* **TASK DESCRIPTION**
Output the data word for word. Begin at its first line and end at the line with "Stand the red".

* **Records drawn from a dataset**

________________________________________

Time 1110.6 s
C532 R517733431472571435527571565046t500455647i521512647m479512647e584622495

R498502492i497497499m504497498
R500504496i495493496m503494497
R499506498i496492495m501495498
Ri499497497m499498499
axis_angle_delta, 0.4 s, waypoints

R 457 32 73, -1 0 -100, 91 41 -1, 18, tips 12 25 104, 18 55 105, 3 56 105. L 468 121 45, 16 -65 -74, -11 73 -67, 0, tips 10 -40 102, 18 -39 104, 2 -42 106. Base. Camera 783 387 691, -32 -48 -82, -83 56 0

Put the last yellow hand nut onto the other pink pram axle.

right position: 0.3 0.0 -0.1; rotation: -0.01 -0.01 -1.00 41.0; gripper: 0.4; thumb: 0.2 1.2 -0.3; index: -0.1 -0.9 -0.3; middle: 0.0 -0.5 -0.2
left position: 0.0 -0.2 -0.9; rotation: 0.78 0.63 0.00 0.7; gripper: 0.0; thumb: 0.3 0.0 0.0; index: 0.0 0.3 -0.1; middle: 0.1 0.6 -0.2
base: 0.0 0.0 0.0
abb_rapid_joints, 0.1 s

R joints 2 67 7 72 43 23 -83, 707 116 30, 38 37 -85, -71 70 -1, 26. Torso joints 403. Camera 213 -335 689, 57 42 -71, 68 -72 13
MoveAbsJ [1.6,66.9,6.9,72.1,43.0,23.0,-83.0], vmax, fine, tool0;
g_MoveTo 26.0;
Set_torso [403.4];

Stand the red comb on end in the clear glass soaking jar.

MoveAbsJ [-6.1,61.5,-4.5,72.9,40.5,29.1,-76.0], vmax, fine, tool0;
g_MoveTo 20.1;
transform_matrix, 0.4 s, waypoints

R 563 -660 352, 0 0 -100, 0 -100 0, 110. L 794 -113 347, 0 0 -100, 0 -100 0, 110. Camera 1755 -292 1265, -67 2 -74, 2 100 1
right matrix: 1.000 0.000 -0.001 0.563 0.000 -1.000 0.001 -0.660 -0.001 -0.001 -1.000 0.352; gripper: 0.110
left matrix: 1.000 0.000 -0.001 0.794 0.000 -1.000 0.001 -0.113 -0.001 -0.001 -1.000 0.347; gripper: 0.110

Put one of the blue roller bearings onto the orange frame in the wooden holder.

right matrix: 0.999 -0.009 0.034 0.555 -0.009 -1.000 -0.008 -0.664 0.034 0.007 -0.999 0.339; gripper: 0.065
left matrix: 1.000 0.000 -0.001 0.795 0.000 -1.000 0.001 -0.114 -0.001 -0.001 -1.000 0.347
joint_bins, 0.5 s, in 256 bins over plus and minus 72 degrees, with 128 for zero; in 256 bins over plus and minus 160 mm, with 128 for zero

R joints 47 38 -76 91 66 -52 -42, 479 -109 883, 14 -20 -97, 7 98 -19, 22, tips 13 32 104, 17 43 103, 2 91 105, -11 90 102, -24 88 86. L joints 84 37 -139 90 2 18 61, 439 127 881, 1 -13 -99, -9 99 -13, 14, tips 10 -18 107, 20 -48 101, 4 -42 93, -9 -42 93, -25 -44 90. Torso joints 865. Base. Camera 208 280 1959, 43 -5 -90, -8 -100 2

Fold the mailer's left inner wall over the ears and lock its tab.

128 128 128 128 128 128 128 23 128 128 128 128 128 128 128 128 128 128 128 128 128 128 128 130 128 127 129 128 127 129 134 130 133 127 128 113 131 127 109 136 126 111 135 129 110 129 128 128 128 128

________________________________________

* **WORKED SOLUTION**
Time 1110.6 s
C532 R517733431472571435527571565046t500455647i521512647m479512647e584622495

R498502492i497497499m504497498
R500504496i495493496m503494497
R499506498i496492495m501495498
Ri499497497m499498499
axis_angle_delta, 0.4 s, waypoints

R 457 32 73, -1 0 -100, 91 41 -1, 18, tips 12 25 104, 18 55 105, 3 56 105. L 468 121 45, 16 -65 -74, -11 73 -67, 0, tips 10 -40 102, 18 -39 104, 2 -42 106. Base. Camera 783 387 691, -32 -48 -82, -83 56 0

Put the last yellow hand nut onto the other pink pram axle.

right position: 0.3 0.0 -0.1; rotation: -0.01 -0.01 -1.00 41.0; gripper: 0.4; thumb: 0.2 1.2 -0.3; index: -0.1 -0.9 -0.3; middle: 0.0 -0.5 -0.2
left position: 0.0 -0.2 -0.9; rotation: 0.78 0.63 0.00 0.7; gripper: 0.0; thumb: 0.3 0.0 0.0; index: 0.0 0.3 -0.1; middle: 0.1 0.6 -0.2
base: 0.0 0.0 0.0
abb_rapid_joints, 0.1 s

R joints 2 67 7 72 43 23 -83, 707 116 30, 38 37 -85, -71 70 -1, 26. Torso joints 403. Camera 213 -335 689, 57 42 -71, 68 -72 13
MoveAbsJ [1.6,66.9,6.9,72.1,43.0,23.0,-83.0], vmax, fine, tool0;
g_MoveTo 26.0;
Set_torso [403.4];

Stand the red comb on end in the clear glass soaking jar.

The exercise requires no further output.